L.A. is just one data point in what Bon Appétit has dubbed “The Great Bagel Boom,” and what Sam Silverman, the founder of New York’s annual BagelFest, calls “a bagel revolution.” Cities across America have long been home to flaccid facsimiles of New York-style bagel shops, but lately they’ve been joined by a new breed: bagel businesses undertaken by ambitious, savvy young people, who are seeking not to replicate some Platonic ideal of the bagel so much as to make it their own. Every city—see Miami’s El Bagel, where the menu includes a bagel layered with guava marmalade, cream cheese, and a fried egg, and New Orleans’s Flour Moon Bagels, which offers bagel “tartines” (plus, sometimes, a crawfish-stuffed bialy)—seems to have its own new-wave status bagel, which draws fanfare on social media and long lines in real life. “The bagel business has been, historically, a pretty terrible business, but the rise of this sandwich culture really helps,” Silverman told me. “It’s a vehicle that can infuse any sort of local culture and cuisine.”

The Food Scene

Sign up to get Helen Rosner’s weekly newsletter on what, where, and how to eat.
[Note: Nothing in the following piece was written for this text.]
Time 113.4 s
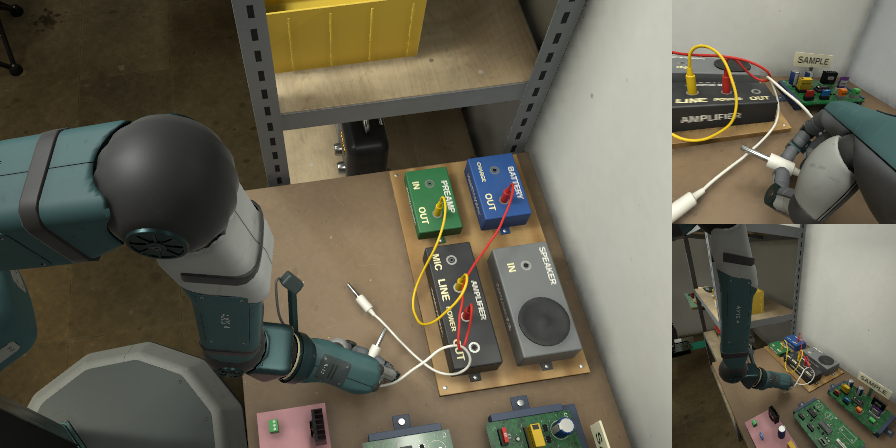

The last time I was in L.A., I made a trip to the most famous of the city’s entries to the field. In 2020, the owners of Courage Bagels, who initially peddled their wares from the basket of a bicycle, opened a brick-and-mortar store in Virgil Village, between East Hollywood and Silver Lake. Midmorning on a Monday, I joined a line that had at first seemed reasonable and quickly became a way to spend half a day, snaking down the quiet block, opposite a dollar store and a tattoo parlor. When I started a casual conversation with the woman in front of me, she seemed almost startled. She had moved recently from New York, it turned out, to work as an assistant to an entrepreneur, whose bagel she was waiting to order. “People don’t make small talk in L.A.!” she said. Another former New Yorker in front of her, overhearing us, nodded in weary agreement.
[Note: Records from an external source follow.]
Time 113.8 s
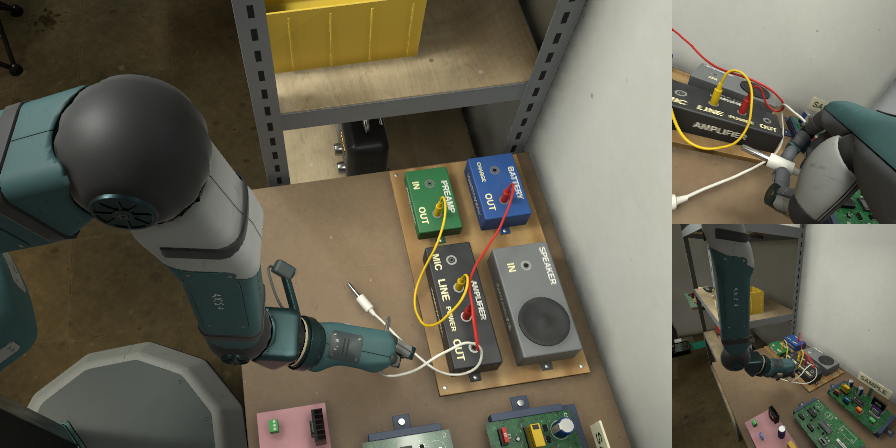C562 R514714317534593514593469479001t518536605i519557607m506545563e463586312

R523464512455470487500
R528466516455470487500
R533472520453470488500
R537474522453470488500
It was easy to see how a Courage bagel could offend, if not enrage, a New York purist. It brings to mind a rustic, crusty baguette: the exterior is dark, craggy, and heavily blistered; the crumb is a little stretchy with a lot of air holes. (Courage bagels are leavened with sourdough starter, rather than commercial yeast.) If you were to scoop it, another move for which a bagel aficionado might make a citizen’s arrest—stay safe out there!—you’d be left with mostly crust. This makes it especially suited to Courage’s main offering: photogenic open-faced sandwiches. Bagel halves are topped with various combinations of cream cheese, jewel-like slices of tomato, thin coins of cucumber, smoked salmon, roe, or sardines, then painstakingly finished with salt, freshly cracked pepper, a drizzle of olive oil, fronds of dill. A Courage bagel is a Los Angeles bagel, ready for its closeup.
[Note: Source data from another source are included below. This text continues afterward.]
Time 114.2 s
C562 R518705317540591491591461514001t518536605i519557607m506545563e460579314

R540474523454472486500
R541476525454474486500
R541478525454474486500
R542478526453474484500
You could argue that the nationwide bagel revival has been a boon to New York’s own scene, shaking it out of complacency. Ten years ago, the introduction of Black Seed’s Montreal-inspired bagels, which are thinner and sweeter, boiled in honeyed water, only improved the landscape. Lately, the city has been home to a growing roster of indie bagel-makers, many of whom started by churning them out of restaurant kitchens during off-hours, or at home. On a recent Saturday morning, as I picked up a half-dozen sourdough bagels and a tub of burnt-scallion cream cheese from Wheated Brooklyn, a pizza restaurant just south of Prospect Park, the owner, David Sheridan, told me, “There’s a bagel movement happening in this country.” Louisville, Kentucky, of all places, had inspired him to get into bagels: as he prepared to open a location of Wheated there, he noticed a huge hole in the bagel market. Back in Brooklyn, he dove into R. & D., selling the fruits of his experiments on the weekends.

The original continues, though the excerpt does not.